Le maire et les adjoints constituent ce que l’on nomme la municipalité. Ces élus exécutifs sont désignés par le conseil municipal et non directement par les électeurs. L’intérêt de la municipalité réside dans la souplesse de fonctionnement qu’elle permet, au travers notamment, des délégations de fonction.

 

Nombre d’adjoints

écharpe de maire écharpe d'adjointLes règles relatives à la composition de la municipalité sont prévues aux articles L. 2122-1 et L. 2122-2 du Code général des collectivités territoriales (CGCT). Afin de rationaliser la gestion locale, la loi limite, dans chaque commune, le nombre d’adjoints à 30 % de l’effectif légal du conseil municipal. Cette proportion constitue un plafond, le nombre d’adjoint pouvant être par conséquent inférieur. Ce nombre ne saurait toutefois être inférieur à un (1). La loi n’impose aucune règle de stabilité particulière quant au nombre d’adjoints pendant la durée de mandat. A tout moment, le conseil municipal peut ainsi librement décider de créer, en cours de mandat, un nouveau poste d’adjoint, toujours dans la limite du plafond légal bien entendu. La suppression d’un poste d’adjoint nécessite en revanche que celui-ci soit devenu vacant. En pratique, la décision des conseillers municipaux quant au nombre d’adjoint à désigner précède leur élection. Cette décision ne doit pas pour autant nécessairement faire l’objet d’un vote formel, dès lors que l’assentiment de la totalité ou de la majorité des conseillers présents a été constaté par le maire ou par le président de séance (2).

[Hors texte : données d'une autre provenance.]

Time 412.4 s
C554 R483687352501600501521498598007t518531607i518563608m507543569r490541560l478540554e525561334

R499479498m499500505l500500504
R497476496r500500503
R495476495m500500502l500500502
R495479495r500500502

Dans les villes comptant 80 000 habitants et plus, le Code général des collectivités territoriales prévoit, à titre dérogatoire, la possibilité de dépasser la proportion de 30 %. Dans ces communes, il est en effet possible de prévoir la création de postes d’adjoints chargés principalement d’un ou de plusieurs quartiers (voir « Les conseils de quartier »). Le nombre de ces adjoints ne saurait toutefois dépasser 10 % de l’effectif légal du conseil (3). Cette possibilité est également offerte aux communes comptants 20 000 habitants au moins et ayant mis en place des conseils de quartier (4).

 

Qualités attachées aux fonctions de maire ou d’adjoint

L’élection du maire et des adjoints par les membres du conseil municipal entraîne plusieurs conséquences pratiques pour les intéressés. Deux qualités principales sont ainsi attachées aux fonctions de maire et d’adjoint :

- en premier lieu, le maire et les adjoints sont officiers de police judiciaire (5). Ils peuvent, dans ce cadre, dresser des procès-verbaux (voir « Maires et adjoints sont officiers de police judiciaire ») ;

- en second lieu, le maire et les adjoints sont officiers d’état civil (6). A ce titre, ils peuvent, par exemple, célébrer les mariages.

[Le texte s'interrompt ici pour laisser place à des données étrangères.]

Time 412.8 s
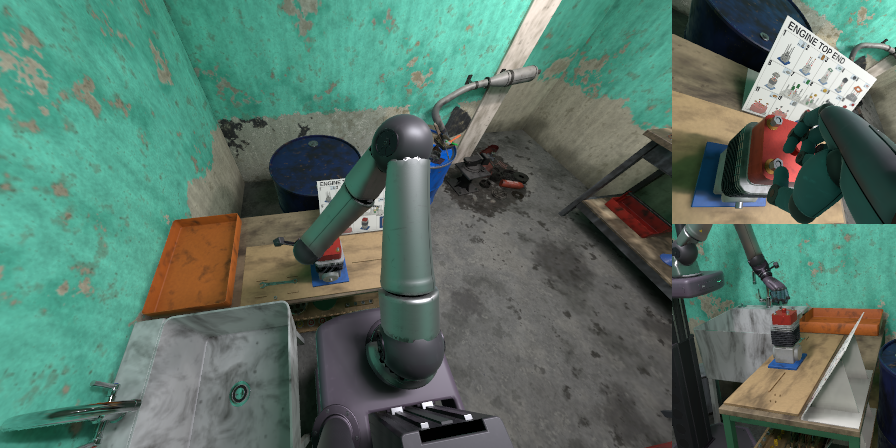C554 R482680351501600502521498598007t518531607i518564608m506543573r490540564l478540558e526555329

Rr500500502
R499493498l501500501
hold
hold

S’agissant des adjoints, les qualités d’officier d’état civil et d’officier de police judiciaire demeurent quand bien même le maire aurait procédé à un retrait de leur délégation de fonction. Ces qualités sont en effet attachées à leur élection par le conseil municipal (7).

Par ailleurs, la qualité de maire ou d’adjoint donne la possibilité de pouvoir prétendre à une indemnité de fonction. Le montant de cette dernière est fixé le conseil municipal, dans la limite des plafonds prévus par la loi (8). Ce droit à indemnité n’est en aucun cas automatique et nécessite une délibération du conseil municipal. Dans les communes de moins de 1000 habitants, l’indemnité de fonction allouée au maire est fixée au taux maximal, sauf si le conseil municipal en décide autrement (9).

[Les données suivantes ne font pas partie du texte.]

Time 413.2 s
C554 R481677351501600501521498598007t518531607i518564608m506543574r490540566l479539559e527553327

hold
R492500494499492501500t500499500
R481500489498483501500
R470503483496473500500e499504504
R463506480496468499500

Les adjoints doivent exercer effectivement leurs fonctions pour prétendre à leur indemnité, c’est-à-dire bénéficier d’une délégation de fonctions consentie par le maire (10).


Notes

(1) Article L. 2122-1 du CGCT
(2) Conseil d’Etat, 16 décembre 1983, Election des adjoints au maire de la Baume-de-Transit
(3) Article L. 2122-2-1 du CGCT
(4) Article L. 2143-1 du CGCT
(5) Article L. 2122-31 du CGCT
(6) Article L. 2122-32 du CGCT
(7) Conseil d’Etat, 11 octobre 1991, Ribaute et Balanca ; Conseil d’Etat, 25 octobre 1996, Commune de Montredon-Labessonnié
(8) Articles L. 2123-23 et L. 2123-24 du CGCT
(9) Article L. 2123-20-1 du CGCT
(10) Réponse ministérielle à la Question écrite n°48421, JO Assemblée Nationale du 07/12/04, p 9766.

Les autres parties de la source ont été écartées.